I BROCCOLI CARI A OSCAR WILDE -febbraio 1996-

 

i broccoli cari a Oscar Wilde

Era il ’96 e la testata Hinterland, un giornale del nord-est romano. Si discuteva ancora una volta di cambiare la legge elettorale, come se questo potesse essere la panacea di tutti i mali. Avevamo  appena abbandonato il proporzionale per il maggioritario, ma ancora non andava bene.  Avevamo anche abbandonato la Prima Repubblica e ci avviavamo nella Seconda… forse e al contrario di oggi, il dibattito era molto vivace, in centro come in periferia e la gente, si incontrava davvero per scambiarsi opinioni e perfino qualche scapaccione.

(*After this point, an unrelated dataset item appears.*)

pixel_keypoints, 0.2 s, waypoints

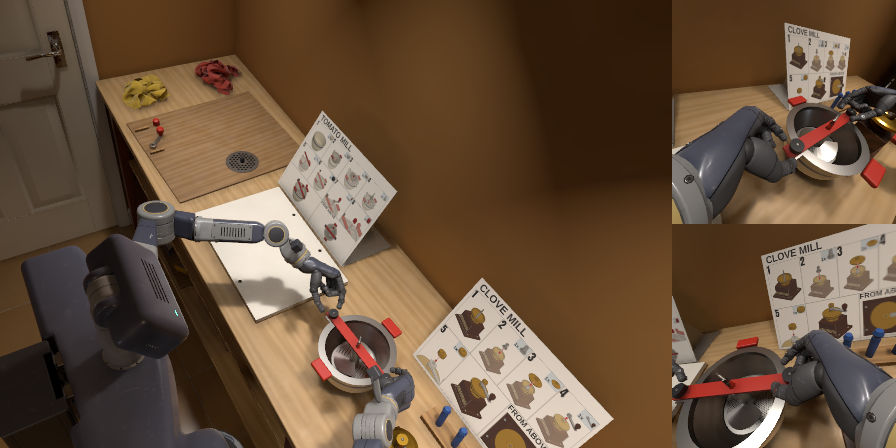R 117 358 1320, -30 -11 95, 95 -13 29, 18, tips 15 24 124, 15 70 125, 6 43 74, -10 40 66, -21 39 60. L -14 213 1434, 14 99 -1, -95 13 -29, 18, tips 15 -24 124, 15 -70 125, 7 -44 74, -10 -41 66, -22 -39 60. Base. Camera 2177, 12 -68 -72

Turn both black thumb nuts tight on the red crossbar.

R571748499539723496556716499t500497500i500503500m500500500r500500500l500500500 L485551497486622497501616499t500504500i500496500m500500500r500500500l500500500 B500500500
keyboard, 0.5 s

“I broccoli cari a Oscar Wilde”

IMG_2038Di solito, quando mi accingo a mondare un bel broccolo, con un atteggiamento tipico da prima repubblica, conservo le foglie più tenete e getto senza esitazione i torsi nella spazzatura. Se facessi il contrario assumerei sicuramente un atteggiamento “nuovista” (pessimo neologismo), rasentando il rivoluzionario se avessi la fortuna di poterlo fare in diretta televisiva (unico modo per affermare la propria esistenza: video ergo sum, ma con buona pace dei molti bongustai di questa diafana seconda repubblica, rimarrebbe altrettanto sicuramente un’assoluta idiozia.

Oscar Wilde (per gli amanti delle citazioni colte) durante il processo che lo perseguitò, sostenne a ragione, che l’unico grande peccato che l’uomo poteva compiere era l’essere imbecille. In quella occasione si dimenticò (e noi intendiamo rimediare a quella omissione sicuri che non ce ne vorrà, d’altronde non potrebbe), si dimenticò di aggiungere che si trattava di un peccato profondamente democratico che opera senza distinzione di razza, di classe sociale, di religione, di sesso o colore politico tagliando trasversalmente classi di grandi peccatori.

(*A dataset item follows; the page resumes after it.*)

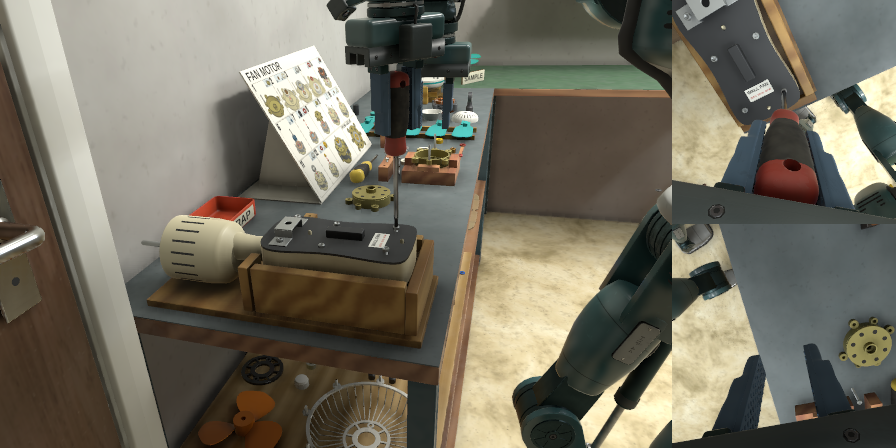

Ormai caduto l’Impero del Male che giustificava tutte le colpe, assioma di macchiavellica memoria, è stato finalmente da tutti individuato il nuovo nemico da colpire, quello che fa salire i tassi di interesse, che fa aumentare la disoccupazione e l’inflazione, quello che fa lievitare le bollette ed erode il già scarso salario dei lavoratori dipendenti.

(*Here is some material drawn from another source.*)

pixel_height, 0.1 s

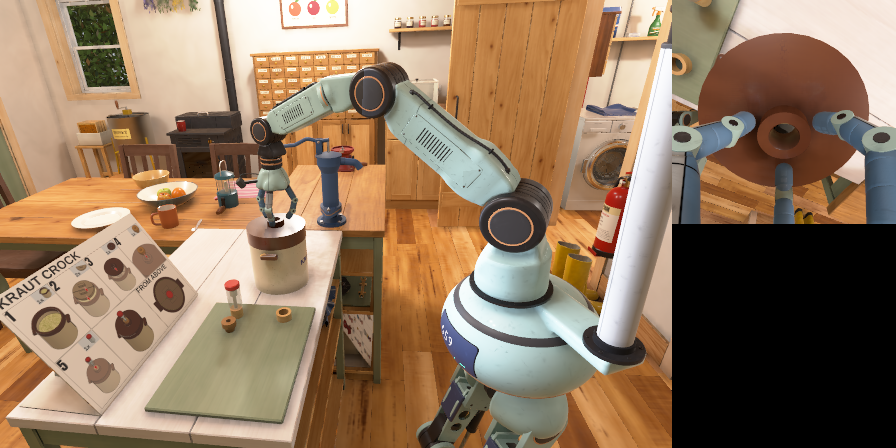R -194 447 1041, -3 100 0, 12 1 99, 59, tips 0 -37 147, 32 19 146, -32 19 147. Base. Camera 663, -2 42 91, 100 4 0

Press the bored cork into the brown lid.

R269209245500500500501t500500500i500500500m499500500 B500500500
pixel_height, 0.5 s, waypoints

Nessuna persona di buon senso (qualità ormai desueta) avrebbe potuto immaginare che il responsabile di tutti i nostri mali potesse essere il nostro sistema elettorale e, considerato che lo avevamo appena cambiato, a questo punto, qualunque esso sia, ovvero quel delicato meccanismo, fragilmente democratico con il quale il , che oggi è sovrano  mentre nell’antichità era solo bue, elegge i suoi degni rappresentanti.

La soluzione non può che essere quella più semplice. Cambiarlo un’altra volta. Una domanda però aleggia ormai nei nostri pensieri fin dai tempi del Referendum: ma se i Casini (non le case di malaffare), i Mastella (non la compagna del tino da bucato), i Segni (il figlio non il padre, purtroppo), i Salvi (non coloro che sono fuori pericolo, anzi), i Fini (non quello dei tortellini, o sì?), i Berlusconi e i D’Alema, li eleggiamo con il sistema proporzionale alla tedesca, con il sistema maggioritario alla francese o anglofilo, oppure in un momento di alquanto probabile follia collettiva da anno mille, li eleggiamo presidenti all’americana, cosa cambia rispetto al loro essere grandi peccatori?

Sapranno fare domani quello che non sono stati in grado di fare oggi? Dai diamanti (e non è ilnostro caso) non nasce niente, dal letame nascono i fiori, cantava De Andrè. Era solo una questione di strofe, la verità è che nella cacca, con licenza parlando, vengono su bene i broccoli.